Birmingham Airport unveils plan to take 70 million passengers in bold test to Heathrow's air supremacy
James Cusick is political correspondent of The Independent and The Independent on Sunday. As an experienced member of the lobby, he has previously worked at The Sunday Times and the BBC. His career as a journalist has been split between print and television, including senior positions as producer with Sir David Frost and at BBC Newsnight. He is also an award-winning golf and travel writer, working for over a decade as the UK contributing editor for one of the USA’s leading golf magazines. He broadcasts regularly for the BBC and CNN. He lives in London.
Monday 10 June 2013
Birmingham Airport is making a bid to become as big as London's Heathrow and potentially the busiest aviation hub in the world.
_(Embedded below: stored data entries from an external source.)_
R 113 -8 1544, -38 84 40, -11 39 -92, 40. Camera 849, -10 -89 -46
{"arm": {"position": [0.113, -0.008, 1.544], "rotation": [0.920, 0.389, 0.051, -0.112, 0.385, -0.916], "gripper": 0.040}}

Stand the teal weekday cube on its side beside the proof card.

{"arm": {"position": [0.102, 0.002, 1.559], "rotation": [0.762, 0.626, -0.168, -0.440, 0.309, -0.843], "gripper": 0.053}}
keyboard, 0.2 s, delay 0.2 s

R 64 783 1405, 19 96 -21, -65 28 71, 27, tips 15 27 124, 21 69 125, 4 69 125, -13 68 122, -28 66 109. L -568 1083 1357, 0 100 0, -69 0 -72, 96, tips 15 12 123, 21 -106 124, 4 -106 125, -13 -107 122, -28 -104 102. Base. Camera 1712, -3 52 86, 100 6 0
An audacious land-grab to overtake Heathrow – which currently handles 70 million passengers a year, more than any other airport in the world – is being made by a coalition of Midlands councils and business leaders.
The proposal comes in a report criticising the Government's aviation strategy as misguided – and accusing the commission led by Sir Howard Davies that is looking at the future of UK airport capacity of being too focused on London and the South East.
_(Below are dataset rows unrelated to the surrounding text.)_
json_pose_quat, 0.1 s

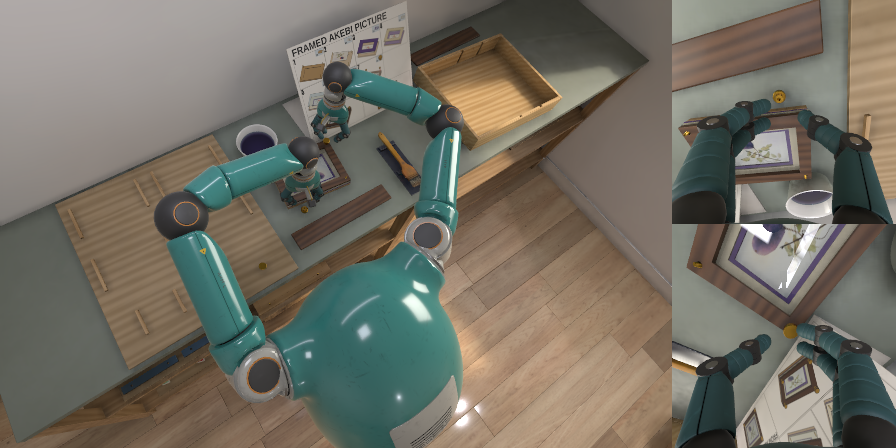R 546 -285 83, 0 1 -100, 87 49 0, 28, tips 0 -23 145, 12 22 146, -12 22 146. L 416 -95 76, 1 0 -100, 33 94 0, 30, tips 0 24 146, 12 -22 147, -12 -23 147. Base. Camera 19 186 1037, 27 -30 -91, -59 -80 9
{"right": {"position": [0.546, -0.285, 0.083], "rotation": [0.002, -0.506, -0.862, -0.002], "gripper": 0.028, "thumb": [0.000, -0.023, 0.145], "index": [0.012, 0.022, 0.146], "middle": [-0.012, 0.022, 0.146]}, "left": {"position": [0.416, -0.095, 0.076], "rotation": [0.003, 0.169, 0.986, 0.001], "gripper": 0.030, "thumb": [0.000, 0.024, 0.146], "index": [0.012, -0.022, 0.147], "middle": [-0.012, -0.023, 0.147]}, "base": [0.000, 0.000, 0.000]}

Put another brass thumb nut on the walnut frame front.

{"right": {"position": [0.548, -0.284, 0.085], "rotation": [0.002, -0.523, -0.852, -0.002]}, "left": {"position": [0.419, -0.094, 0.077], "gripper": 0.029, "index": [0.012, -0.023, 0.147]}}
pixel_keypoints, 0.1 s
The group behind the plan claims the current debate is flawed and wrongly centred on the battle between more runways and expansion at Heathrow and the construction of a new airport in the Thames Estuary, known as "Boris Island". They instead propose that Birmingham's current capacity could be immediately doubled to 18 million passengers, even without new infrastructure.
The runway extension due to be completed next year will give Birmingham a capacity of 27 million, which is more than a third runway at Heathrow could deliver in a decade.
The longer-term vision for a "UK Central" international hub airport at Birmingham would see it overtake Heathrow as Britain's biggest, able to handle as many as 70 million passengers a year and linked into the proposed HS2 fast rail network.
When HS2 is completed, the capital's main interchange station in West London would be just 31 minutes away from Birmingham.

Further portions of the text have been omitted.